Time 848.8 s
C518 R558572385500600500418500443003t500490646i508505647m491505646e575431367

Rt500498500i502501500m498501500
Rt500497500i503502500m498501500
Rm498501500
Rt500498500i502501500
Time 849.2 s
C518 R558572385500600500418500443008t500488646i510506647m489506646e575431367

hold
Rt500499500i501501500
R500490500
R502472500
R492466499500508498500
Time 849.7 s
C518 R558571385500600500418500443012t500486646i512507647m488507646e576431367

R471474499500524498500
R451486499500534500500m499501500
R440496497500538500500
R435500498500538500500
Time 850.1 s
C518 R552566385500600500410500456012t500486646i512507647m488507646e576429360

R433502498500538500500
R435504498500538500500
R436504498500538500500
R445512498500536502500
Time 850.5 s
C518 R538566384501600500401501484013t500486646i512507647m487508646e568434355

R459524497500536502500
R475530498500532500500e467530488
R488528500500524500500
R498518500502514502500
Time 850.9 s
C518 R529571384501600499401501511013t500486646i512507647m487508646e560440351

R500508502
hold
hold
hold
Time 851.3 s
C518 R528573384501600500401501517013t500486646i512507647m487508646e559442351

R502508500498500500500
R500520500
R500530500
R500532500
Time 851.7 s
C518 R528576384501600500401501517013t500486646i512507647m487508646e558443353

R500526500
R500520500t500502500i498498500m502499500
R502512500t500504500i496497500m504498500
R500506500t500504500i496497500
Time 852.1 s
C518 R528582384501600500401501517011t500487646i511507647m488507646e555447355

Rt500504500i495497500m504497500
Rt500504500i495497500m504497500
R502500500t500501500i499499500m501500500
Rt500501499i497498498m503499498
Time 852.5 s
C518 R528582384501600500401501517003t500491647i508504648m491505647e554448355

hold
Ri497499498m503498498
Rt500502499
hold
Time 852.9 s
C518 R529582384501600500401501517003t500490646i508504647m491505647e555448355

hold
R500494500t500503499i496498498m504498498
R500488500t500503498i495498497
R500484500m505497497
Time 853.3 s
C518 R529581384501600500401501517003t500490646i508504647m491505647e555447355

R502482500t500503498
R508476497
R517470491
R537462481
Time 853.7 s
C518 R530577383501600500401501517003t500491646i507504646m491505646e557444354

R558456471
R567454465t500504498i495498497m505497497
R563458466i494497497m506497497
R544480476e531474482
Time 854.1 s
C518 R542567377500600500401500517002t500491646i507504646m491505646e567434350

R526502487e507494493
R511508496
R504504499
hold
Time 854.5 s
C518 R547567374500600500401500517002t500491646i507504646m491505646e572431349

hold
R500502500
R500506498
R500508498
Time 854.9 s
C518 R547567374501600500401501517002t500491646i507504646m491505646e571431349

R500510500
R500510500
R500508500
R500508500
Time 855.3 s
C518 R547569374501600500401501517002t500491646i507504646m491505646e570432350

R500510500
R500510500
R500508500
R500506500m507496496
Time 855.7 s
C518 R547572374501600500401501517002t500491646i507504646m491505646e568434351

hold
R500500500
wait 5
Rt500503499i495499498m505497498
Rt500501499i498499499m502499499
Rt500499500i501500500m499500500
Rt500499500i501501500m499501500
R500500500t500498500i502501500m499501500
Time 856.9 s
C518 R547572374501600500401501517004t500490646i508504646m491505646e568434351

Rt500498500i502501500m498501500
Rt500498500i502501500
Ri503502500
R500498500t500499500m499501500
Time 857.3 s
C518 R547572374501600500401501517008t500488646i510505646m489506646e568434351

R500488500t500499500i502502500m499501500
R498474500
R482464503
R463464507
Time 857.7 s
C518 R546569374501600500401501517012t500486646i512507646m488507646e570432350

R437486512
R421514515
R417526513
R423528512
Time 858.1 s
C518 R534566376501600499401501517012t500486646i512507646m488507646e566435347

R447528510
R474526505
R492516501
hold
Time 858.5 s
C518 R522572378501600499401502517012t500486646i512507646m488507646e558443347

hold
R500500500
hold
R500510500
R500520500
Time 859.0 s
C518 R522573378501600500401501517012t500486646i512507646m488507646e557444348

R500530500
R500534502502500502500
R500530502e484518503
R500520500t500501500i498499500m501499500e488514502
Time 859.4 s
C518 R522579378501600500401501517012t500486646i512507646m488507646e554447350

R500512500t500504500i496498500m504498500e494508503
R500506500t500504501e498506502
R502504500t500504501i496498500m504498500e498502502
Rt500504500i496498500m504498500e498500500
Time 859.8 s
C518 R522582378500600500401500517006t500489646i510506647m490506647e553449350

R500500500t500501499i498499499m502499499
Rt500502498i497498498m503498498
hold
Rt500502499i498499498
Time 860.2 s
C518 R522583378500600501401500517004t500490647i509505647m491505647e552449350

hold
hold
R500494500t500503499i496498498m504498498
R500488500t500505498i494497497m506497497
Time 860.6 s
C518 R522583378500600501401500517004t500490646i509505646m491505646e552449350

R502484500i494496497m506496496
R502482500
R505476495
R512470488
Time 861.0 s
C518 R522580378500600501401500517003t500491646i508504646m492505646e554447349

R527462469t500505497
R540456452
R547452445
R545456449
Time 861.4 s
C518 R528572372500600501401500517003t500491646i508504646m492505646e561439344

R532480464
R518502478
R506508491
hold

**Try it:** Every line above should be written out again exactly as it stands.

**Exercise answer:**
Time 848.8 s
C518 R558572385500600500418500443003t500490646i508505647m491505646e575431367

Rt500498500i502501500m498501500
Rt500497500i503502500m498501500
Rm498501500
Rt500498500i502501500
Time 849.2 s
C518 R558572385500600500418500443008t500488646i510506647m489506646e575431367

hold
Rt500499500i501501500
R500490500
R502472500
R492466499500508498500
Time 849.7 s
C518 R558571385500600500418500443012t500486646i512507647m488507646e576431367

R471474499500524498500
R451486499500534500500m499501500
R440496497500538500500
R435500498500538500500
Time 850.1 s
C518 R552566385500600500410500456012t500486646i512507647m488507646e576429360

R433502498500538500500
R435504498500538500500
R436504498500538500500
R445512498500536502500
Time 850.5 s
C518 R538566384501600500401501484013t500486646i512507647m487508646e568434355

R459524497500536502500
R475530498500532500500e467530488
R488528500500524500500
R498518500502514502500
Time 850.9 s
C518 R529571384501600499401501511013t500486646i512507647m487508646e560440351

R500508502
hold
hold
hold
Time 851.3 s
C518 R528573384501600500401501517013t500486646i512507647m487508646e559442351

R502508500498500500500
R500520500
R500530500
R500532500
Time 851.7 s
C518 R528576384501600500401501517013t500486646i512507647m487508646e558443353

R500526500
R500520500t500502500i498498500m502499500
R502512500t500504500i496497500m504498500
R500506500t500504500i496497500
Time 852.1 s
C518 R528582384501600500401501517011t500487646i511507647m488507646e555447355

Rt500504500i495497500m504497500
Rt500504500i495497500m504497500
R502500500t500501500i499499500m501500500
Rt500501499i497498498m503499498
Time 852.5 s
C518 R528582384501600500401501517003t500491647i508504648m491505647e554448355

hold
Ri497499498m503498498
Rt500502499
hold
Time 852.9 s
C518 R529582384501600500401501517003t500490646i508504647m491505647e555448355

hold
R500494500t500503499i496498498m504498498
R500488500t500503498i495498497
R500484500m505497497
Time 853.3 s
C518 R529581384501600500401501517003t500490646i508504647m491505647e555447355

R502482500t500503498
R508476497
R517470491
R537462481
Time 853.7 s
C518 R530577383501600500401501517003t500491646i507504646m491505646e557444354

R558456471
R567454465t500504498i495498497m505497497
R563458466i494497497m506497497
R544480476e531474482
Time 854.1 s
C518 R542567377500600500401500517002t500491646i507504646m491505646e567434350

R526502487e507494493
R511508496
R504504499
hold
Time 854.5 s
C518 R547567374500600500401500517002t500491646i507504646m491505646e572431349

hold
R500502500
R500506498
R500508498
Time 854.9 s
C518 R547567374501600500401501517002t500491646i507504646m491505646e571431349

R500510500
R500510500
R500508500
R500508500
Time 855.3 s
C518 R547569374501600500401501517002t500491646i507504646m491505646e570432350

R500510500
R500510500
R500508500
R500506500m507496496
Time 855.7 s
C518 R547572374501600500401501517002t500491646i507504646m491505646e568434351

hold
R500500500
wait 5
Rt500503499i495499498m505497498
Rt500501499i498499499m502499499
Rt500499500i501500500m499500500
Rt500499500i501501500m499501500
R500500500t500498500i502501500m499501500
Time 856.9 s
C518 R547572374501600500401501517004t500490646i508504646m491505646e568434351

Rt500498500i502501500m498501500
Rt500498500i502501500
Ri503502500
R500498500t500499500m499501500
Time 857.3 s
C518 R547572374501600500401501517008t500488646i510505646m489506646e568434351

R500488500t500499500i502502500m499501500
R498474500
R482464503
R463464507
Time 857.7 s
C518 R546569374501600500401501517012t500486646i512507646m488507646e570432350

R437486512
R421514515
R417526513
R423528512
Time 858.1 s
C518 R534566376501600499401501517012t500486646i512507646m488507646e566435347

R447528510
R474526505
R492516501
hold
Time 858.5 s
C518 R522572378501600499401502517012t500486646i512507646m488507646e558443347

hold
R500500500
hold
R500510500
R500520500
Time 859.0 s
C518 R522573378501600500401501517012t500486646i512507646m488507646e557444348

R500530500
R500534502502500502500
R500530502e484518503
R500520500t500501500i498499500m501499500e488514502
Time 859.4 s
C518 R522579378501600500401501517012t500486646i512507646m488507646e554447350

R500512500t500504500i496498500m504498500e494508503
R500506500t500504501e498506502
R502504500t500504501i496498500m504498500e498502502
Rt500504500i496498500m504498500e498500500
Time 859.8 s
C518 R522582378500600500401500517006t500489646i510506647m490506647e553449350

R500500500t500501499i498499499m502499499
Rt500502498i497498498m503498498
hold
Rt500502499i498499498
Time 860.2 s
C518 R522583378500600501401500517004t500490647i509505647m491505647e552449350

hold
hold
R500494500t500503499i496498498m504498498
R500488500t500505498i494497497m506497497
Time 860.6 s
C518 R522583378500600501401500517004t500490646i509505646m491505646e552449350

R502484500i494496497m506496496
R502482500
R505476495
R512470488
Time 861.0 s
C518 R522580378500600501401500517003t500491646i508504646m492505646e554447349

R527462469t500505497
R540456452
R547452445
R545456449
Time 861.4 s
C518 R528572372500600501401500517003t500491646i508504646m492505646e561439344

R532480464
R518502478
R506508491
hold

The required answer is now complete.